Numbers since 2017 show an increase in phishing attacks by nearly 250 million. And a huge chunk of users that were attacked—over 18% of them—actually fell for attacks last year. An eighteen percent conversion rate is pretty high for any marketing campaign, let alone an overall average for all phishing attacks.

Just to repeat that: phishing attacks are on the rise by a lot and scams are getting through to users more now than ever before!

How are hackers getting users to click?

They are essentially improving campaigns related to current topics on your team’s mind.

One big one in Q1 (something that will persist for some time more) is on tax deadlines.

Warn your users to be wary of emails from accounting giants like Turbo Tax or from Federal and State revenue services. Instead of having them click to view a W2 or submission of any sort, encourage them to go to official web pages and to log in from there (this completely avoids the issue of divulging information when clicking on a malicious link).

Other topics that have been hot lately?

Anything newsworthy.

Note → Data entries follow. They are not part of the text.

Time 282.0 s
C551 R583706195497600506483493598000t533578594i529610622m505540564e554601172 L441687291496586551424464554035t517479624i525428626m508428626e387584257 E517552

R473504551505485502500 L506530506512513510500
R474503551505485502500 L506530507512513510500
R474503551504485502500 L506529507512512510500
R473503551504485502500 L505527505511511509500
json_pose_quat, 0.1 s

Maybe it’s the latest news from the White House. There have also been a LOT of scams on new smartphone launches. Deals for upcoming holidays (Memorial Day isn’t for a couple of months, but scammers will most certainly mimic advertisers for holiday deals). Whatever a criminal ring might thing will hook a victim is likely being tested on your users right now.

Other current campaigns that have still gotten traction (as in big conversion rates)?

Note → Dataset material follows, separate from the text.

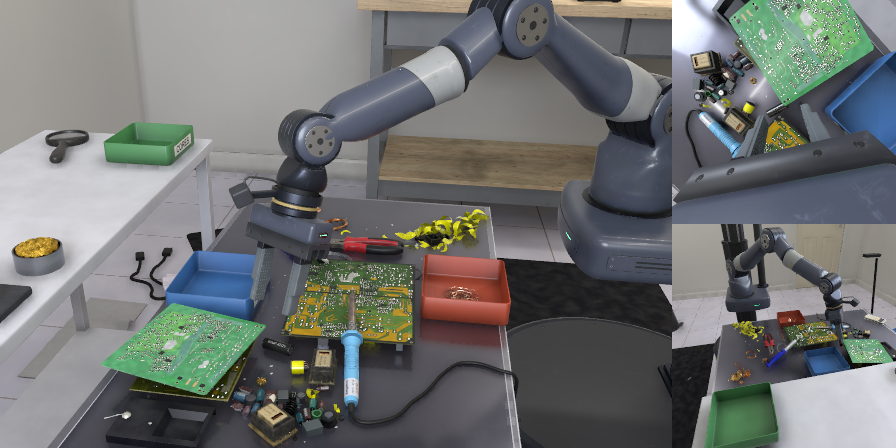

Scare tactics are huge. Sextortion scams and blackmail schemes, coercing victims to send money in exchange for keeping very sensitive information private, have been getting people to shell out hundreds to thousands of dollars in cryptocurrency. Another campaign from earlier this year noted for using a victim’s legitimate password in an email as a scare tactic. [Note: a lot of your user’s passwords are already being bought and sold on the Dark Web, consider a network security assessment as a first step to see how vulnerable your team’s passwords are to compromise your network.]

Nearly a quarter of people receiving emotional email scams of the sort mentioned above are actually following instructions or clicking on links in the scam emails they’re receiving.

That can’t happen to you?

Think your team is too smart to click on a scam email? That’s what nearly every organization that we’ve helped recover from a breach or attack thought before someone within their organization clicked or complied with a phishing email.

The modern phishing scam is far from the African Prince scams of the 2000’s. Criminals have realized how to optimize their messages and have studied how to trigger responses from normal, intelligent people.

It doesn’t matter how smart or cautious you think your team is. The bottom line is that it’s become exceedingly hard to make sure every single person on your team avoids falling for a scam.

What’s making things even harder?

Criminals have expanded their net to all sorts of social media and search platforms. Do you know anyone that listens to Spotify? What about translating something in Google Translate? These services, among others, have been used by criminal phishing schemes.

In 2019 cybercriminals are using old methods—the likes of phishing scams—with new tweaks to communicate a very convincing message to an audience that is listening.

My question to you: is your network prepared?

Do you have appropriate protections within your team’s email accounts? Do you even understand where your network vulnerabilities lie? Will one compromised account lead to a major data breach or cyberattack?